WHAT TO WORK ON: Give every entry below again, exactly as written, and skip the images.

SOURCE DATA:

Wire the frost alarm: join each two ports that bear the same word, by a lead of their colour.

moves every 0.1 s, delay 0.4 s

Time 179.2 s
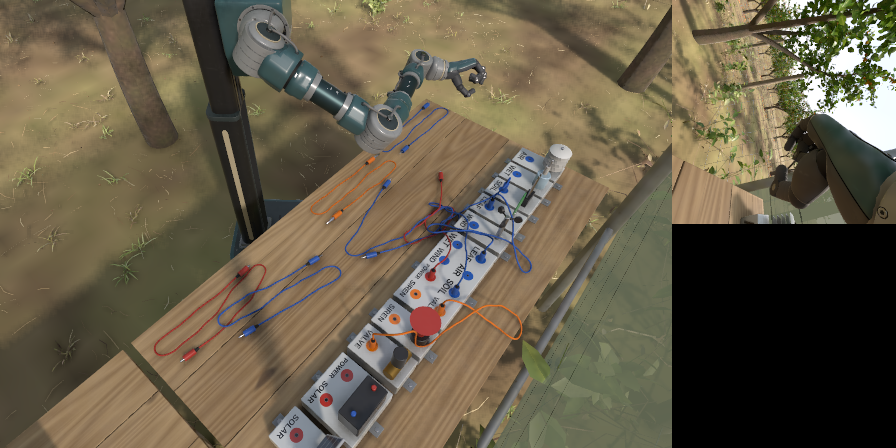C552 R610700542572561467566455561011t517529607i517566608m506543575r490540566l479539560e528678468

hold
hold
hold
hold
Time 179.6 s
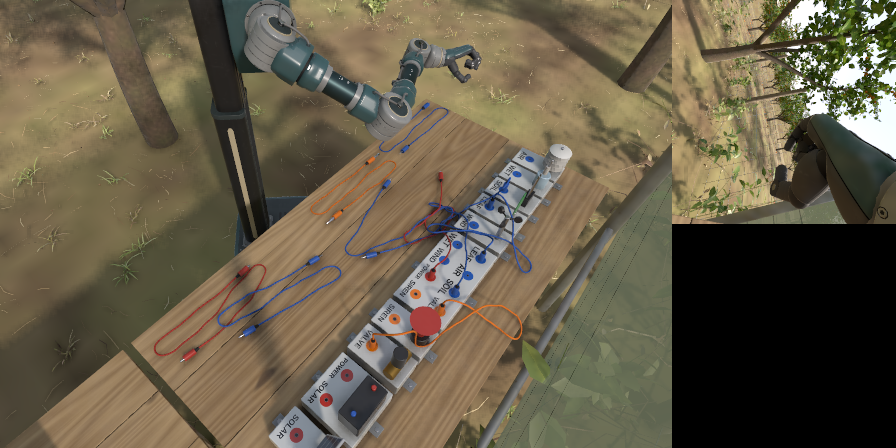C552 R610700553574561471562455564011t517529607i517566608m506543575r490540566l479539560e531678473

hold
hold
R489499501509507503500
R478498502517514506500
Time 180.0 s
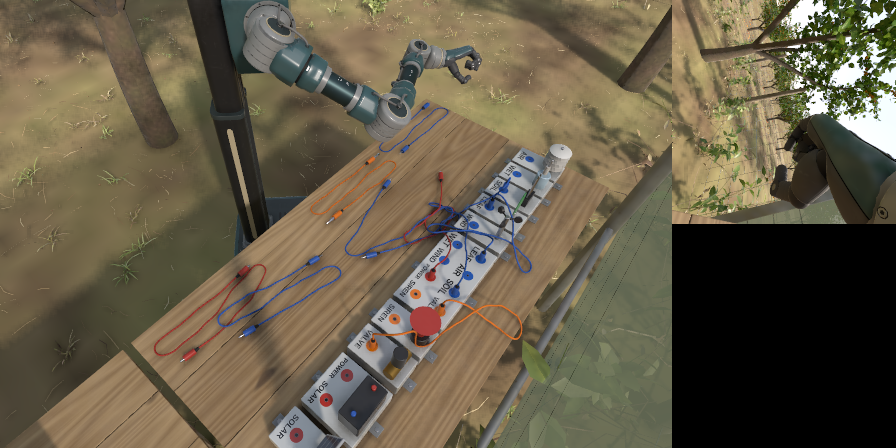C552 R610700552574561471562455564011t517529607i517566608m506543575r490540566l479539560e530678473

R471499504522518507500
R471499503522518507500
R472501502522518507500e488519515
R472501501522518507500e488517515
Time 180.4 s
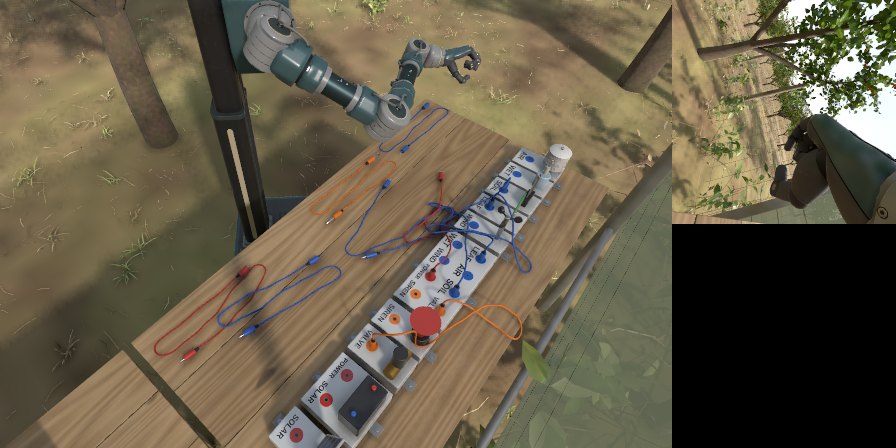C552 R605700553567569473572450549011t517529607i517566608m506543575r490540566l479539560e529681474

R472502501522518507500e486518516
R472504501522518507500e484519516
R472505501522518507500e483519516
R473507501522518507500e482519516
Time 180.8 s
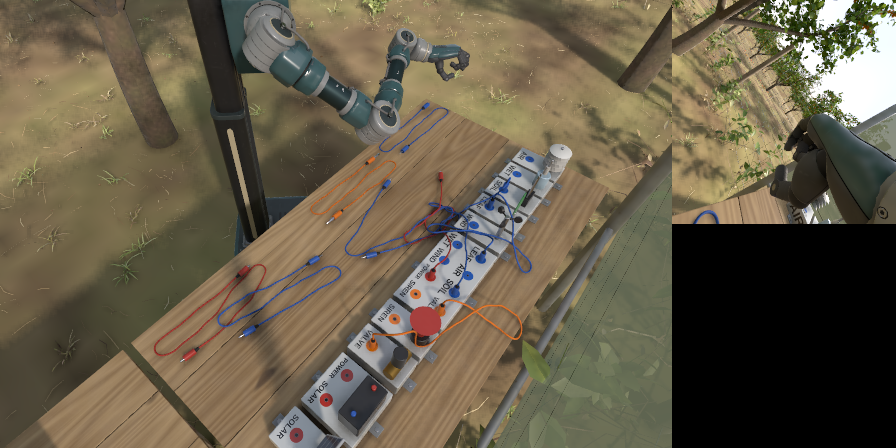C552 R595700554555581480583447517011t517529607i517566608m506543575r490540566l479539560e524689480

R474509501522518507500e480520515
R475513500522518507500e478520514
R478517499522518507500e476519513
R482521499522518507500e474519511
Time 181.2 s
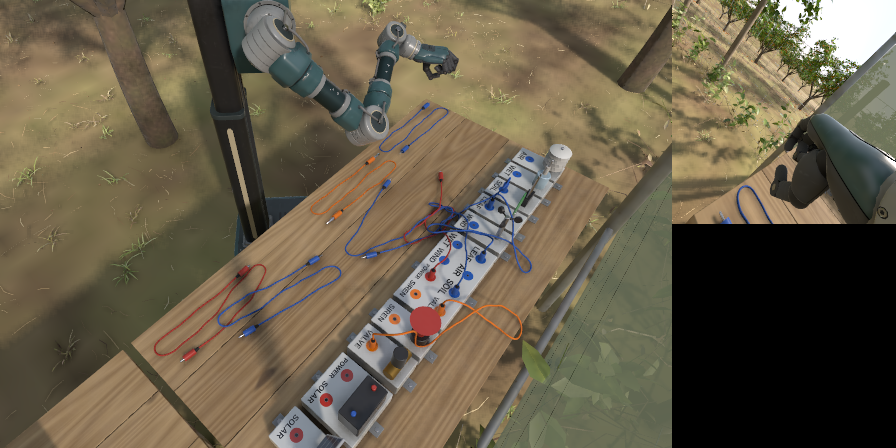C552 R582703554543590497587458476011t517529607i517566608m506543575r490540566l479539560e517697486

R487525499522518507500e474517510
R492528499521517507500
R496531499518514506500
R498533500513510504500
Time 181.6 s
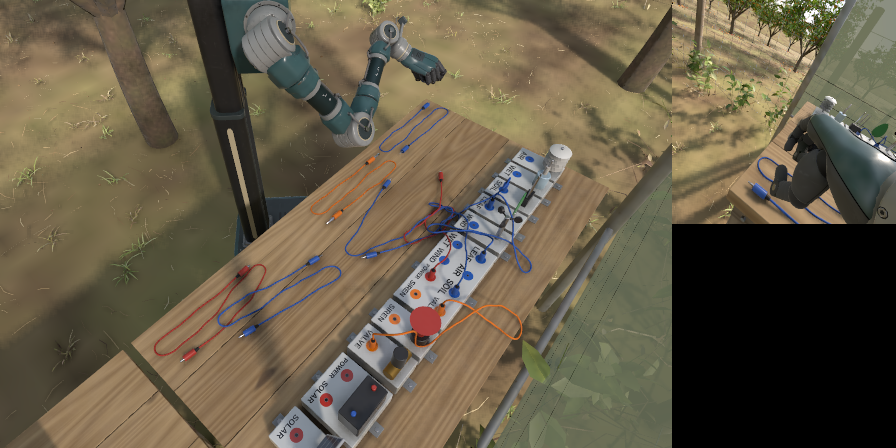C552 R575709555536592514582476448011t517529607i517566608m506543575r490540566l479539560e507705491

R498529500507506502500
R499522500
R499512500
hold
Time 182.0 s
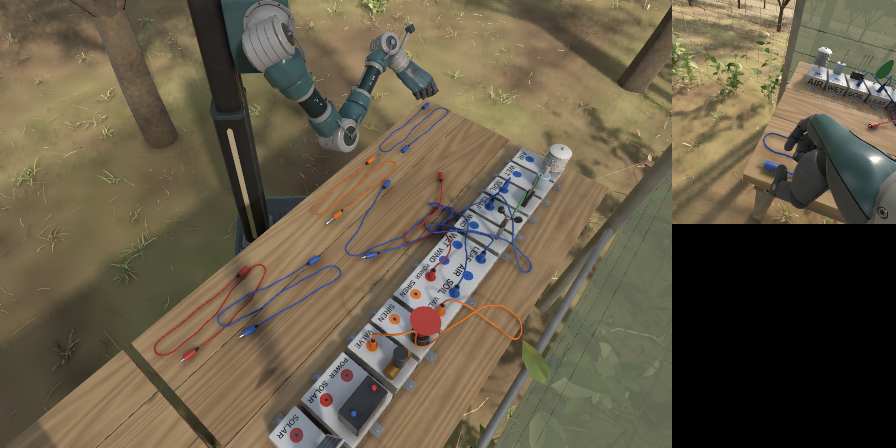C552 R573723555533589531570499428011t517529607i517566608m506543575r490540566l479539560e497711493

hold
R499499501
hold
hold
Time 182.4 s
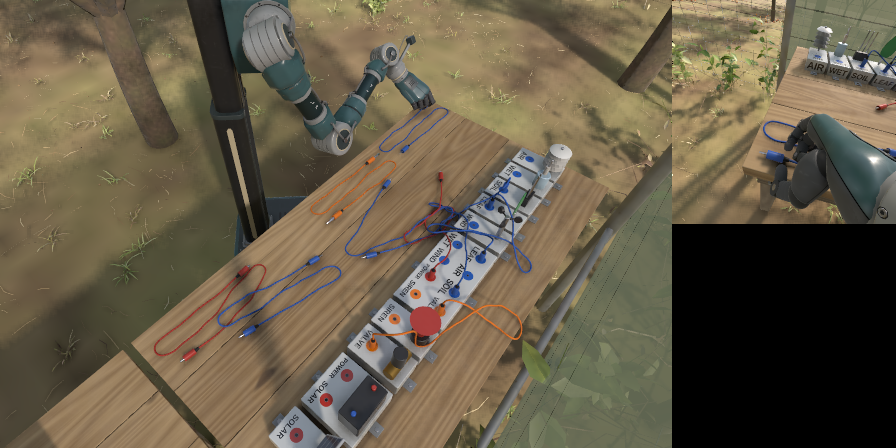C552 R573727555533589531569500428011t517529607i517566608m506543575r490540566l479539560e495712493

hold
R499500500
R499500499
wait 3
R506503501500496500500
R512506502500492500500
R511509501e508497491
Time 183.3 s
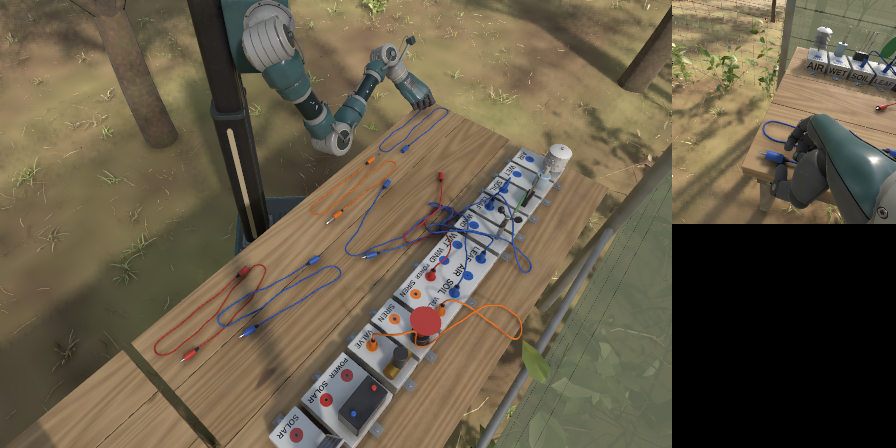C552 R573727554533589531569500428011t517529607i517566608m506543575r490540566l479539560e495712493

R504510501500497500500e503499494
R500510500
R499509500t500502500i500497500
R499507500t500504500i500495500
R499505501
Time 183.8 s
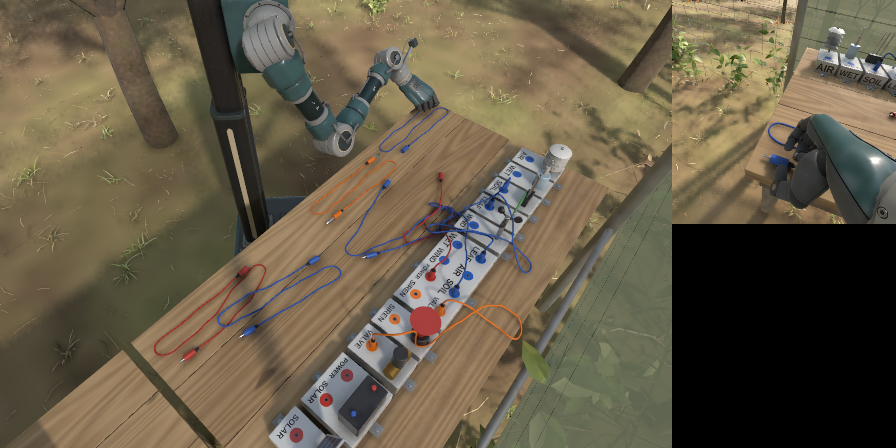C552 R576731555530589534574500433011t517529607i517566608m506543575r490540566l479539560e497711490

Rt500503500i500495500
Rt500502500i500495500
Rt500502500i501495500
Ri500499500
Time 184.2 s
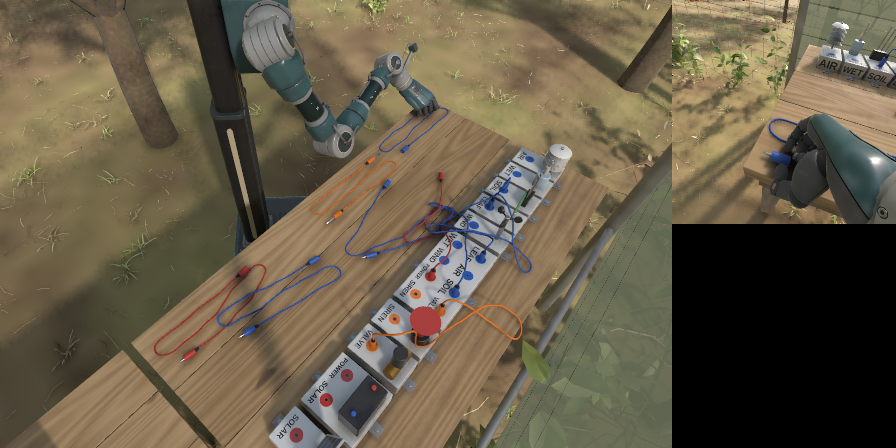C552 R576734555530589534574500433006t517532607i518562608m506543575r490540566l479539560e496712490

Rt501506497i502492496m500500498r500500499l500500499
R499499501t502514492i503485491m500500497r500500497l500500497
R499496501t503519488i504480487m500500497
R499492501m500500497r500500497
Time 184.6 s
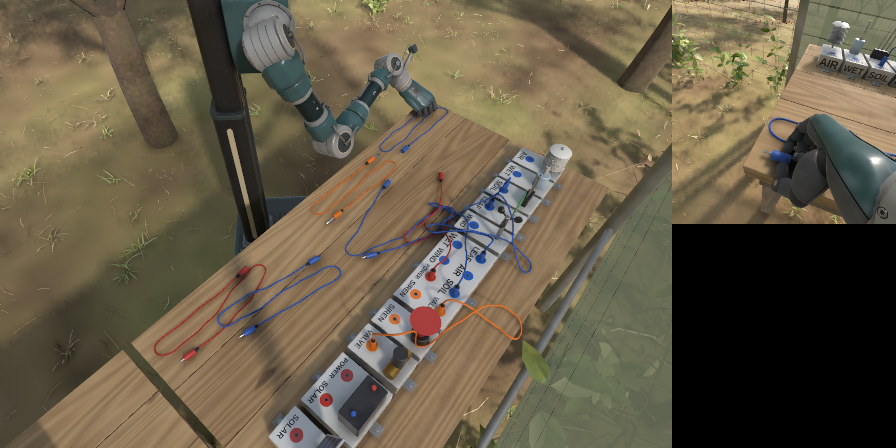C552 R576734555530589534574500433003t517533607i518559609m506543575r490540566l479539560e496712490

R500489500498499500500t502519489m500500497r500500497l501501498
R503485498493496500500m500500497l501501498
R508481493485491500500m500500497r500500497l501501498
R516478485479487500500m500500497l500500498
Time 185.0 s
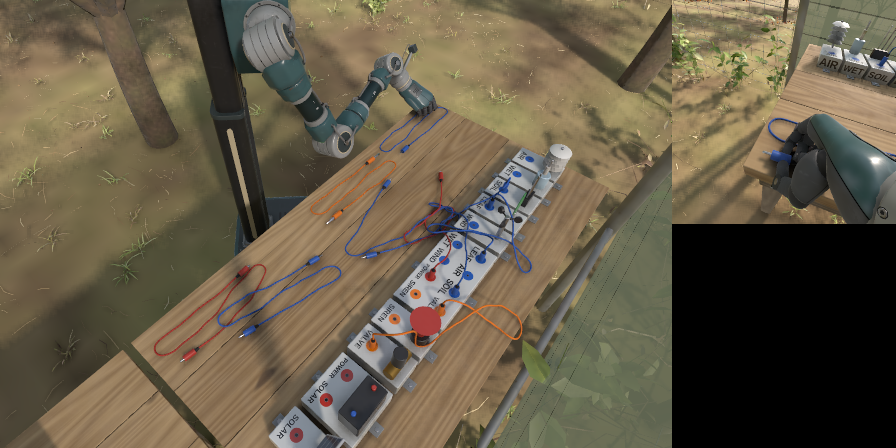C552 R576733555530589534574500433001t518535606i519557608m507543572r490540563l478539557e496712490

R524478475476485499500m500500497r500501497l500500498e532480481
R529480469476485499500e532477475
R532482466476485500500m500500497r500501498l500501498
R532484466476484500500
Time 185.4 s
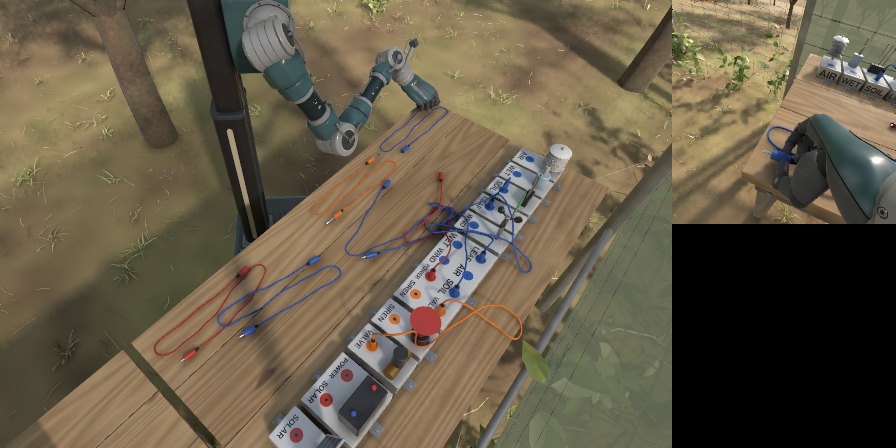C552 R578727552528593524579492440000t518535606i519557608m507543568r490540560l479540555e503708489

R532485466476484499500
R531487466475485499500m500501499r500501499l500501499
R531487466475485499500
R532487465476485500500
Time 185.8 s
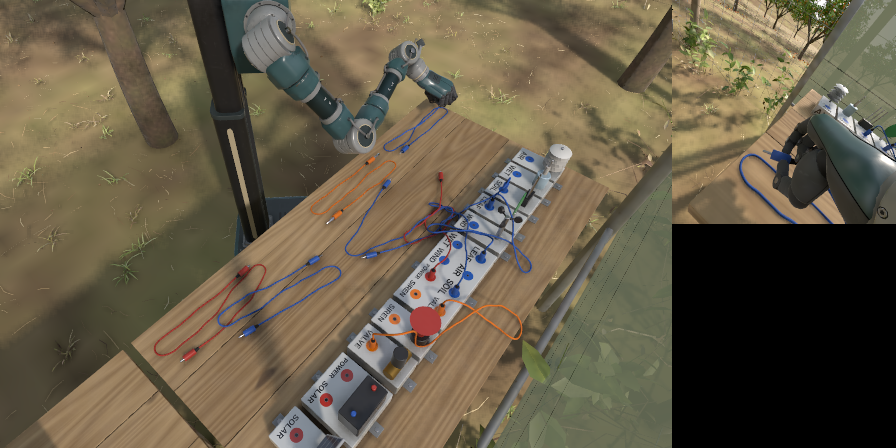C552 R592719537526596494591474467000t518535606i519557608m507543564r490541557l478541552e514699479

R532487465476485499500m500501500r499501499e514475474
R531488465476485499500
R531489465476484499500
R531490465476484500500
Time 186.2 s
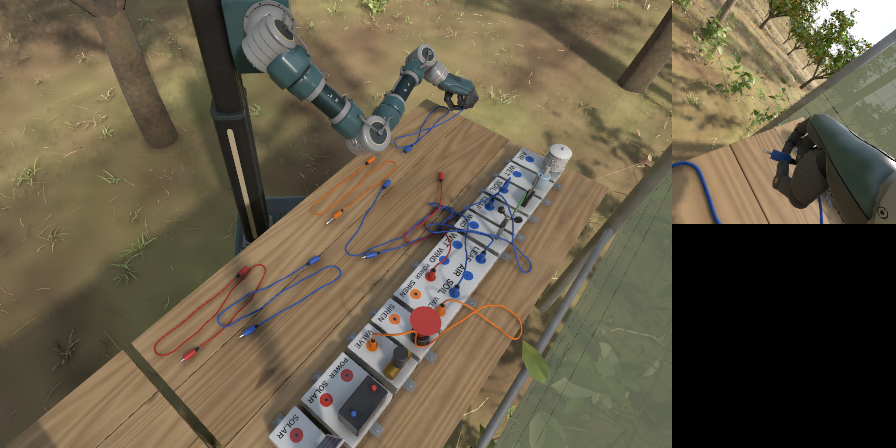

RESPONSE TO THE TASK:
Wire the frost alarm: join each two ports that bear the same word, by a lead of their colour.

moves every 0.1 s, delay 0.4 s

Time 179.2 s
C552 R610700542572561467566455561011t517529607i517566608m506543575r490540566l479539560e528678468

hold
hold
hold
hold
Time 179.6 s
C552 R610700553574561471562455564011t517529607i517566608m506543575r490540566l479539560e531678473

hold
hold
R489499501509507503500
R478498502517514506500
Time 180.0 s
C552 R610700552574561471562455564011t517529607i517566608m506543575r490540566l479539560e530678473

R471499504522518507500
R471499503522518507500
R472501502522518507500e488519515
R472501501522518507500e488517515
Time 180.4 s
C552 R605700553567569473572450549011t517529607i517566608m506543575r490540566l479539560e529681474

R472502501522518507500e486518516
R472504501522518507500e484519516
R472505501522518507500e483519516
R473507501522518507500e482519516
Time 180.8 s
C552 R595700554555581480583447517011t517529607i517566608m506543575r490540566l479539560e524689480

R474509501522518507500e480520515
R475513500522518507500e478520514
R478517499522518507500e476519513
R482521499522518507500e474519511
Time 181.2 s
C552 R582703554543590497587458476011t517529607i517566608m506543575r490540566l479539560e517697486

R487525499522518507500e474517510
R492528499521517507500
R496531499518514506500
R498533500513510504500
Time 181.6 s
C552 R575709555536592514582476448011t517529607i517566608m506543575r490540566l479539560e507705491

R498529500507506502500
R499522500
R499512500
hold
Time 182.0 s
C552 R573723555533589531570499428011t517529607i517566608m506543575r490540566l479539560e497711493

hold
R499499501
hold
hold
Time 182.4 s
C552 R573727555533589531569500428011t517529607i517566608m506543575r490540566l479539560e495712493

hold
R499500500
R499500499
wait 3
R506503501500496500500
R512506502500492500500
R511509501e508497491
Time 183.3 s
C552 R573727554533589531569500428011t517529607i517566608m506543575r490540566l479539560e495712493

R504510501500497500500e503499494
R500510500
R499509500t500502500i500497500
R499507500t500504500i500495500
R499505501
Time 183.8 s
C552 R576731555530589534574500433011t517529607i517566608m506543575r490540566l479539560e497711490

Rt500503500i500495500
Rt500502500i500495500
Rt500502500i501495500
Ri500499500
Time 184.2 s
C552 R576734555530589534574500433006t517532607i518562608m506543575r490540566l479539560e496712490

Rt501506497i502492496m500500498r500500499l500500499
R499499501t502514492i503485491m500500497r500500497l500500497
R499496501t503519488i504480487m500500497
R499492501m500500497r500500497
Time 184.6 s
C552 R576734555530589534574500433003t517533607i518559609m506543575r490540566l479539560e496712490

R500489500498499500500t502519489m500500497r500500497l501501498
R503485498493496500500m500500497l501501498
R508481493485491500500m500500497r500500497l501501498
R516478485479487500500m500500497l500500498
Time 185.0 s
C552 R576733555530589534574500433001t518535606i519557608m507543572r490540563l478539557e496712490

R524478475476485499500m500500497r500501497l500500498e532480481
R529480469476485499500e532477475
R532482466476485500500m500500497r500501498l500501498
R532484466476484500500
Time 185.4 s
C552 R578727552528593524579492440000t518535606i519557608m507543568r490540560l479540555e503708489

R532485466476484499500
R531487466475485499500m500501499r500501499l500501499
R531487466475485499500
R532487465476485500500
Time 185.8 s
C552 R592719537526596494591474467000t518535606i519557608m507543564r490541557l478541552e514699479

R532487465476485499500m500501500r499501499e514475474
R531488465476485499500
R531489465476484499500
R531490465476484500500
Time 186.2 s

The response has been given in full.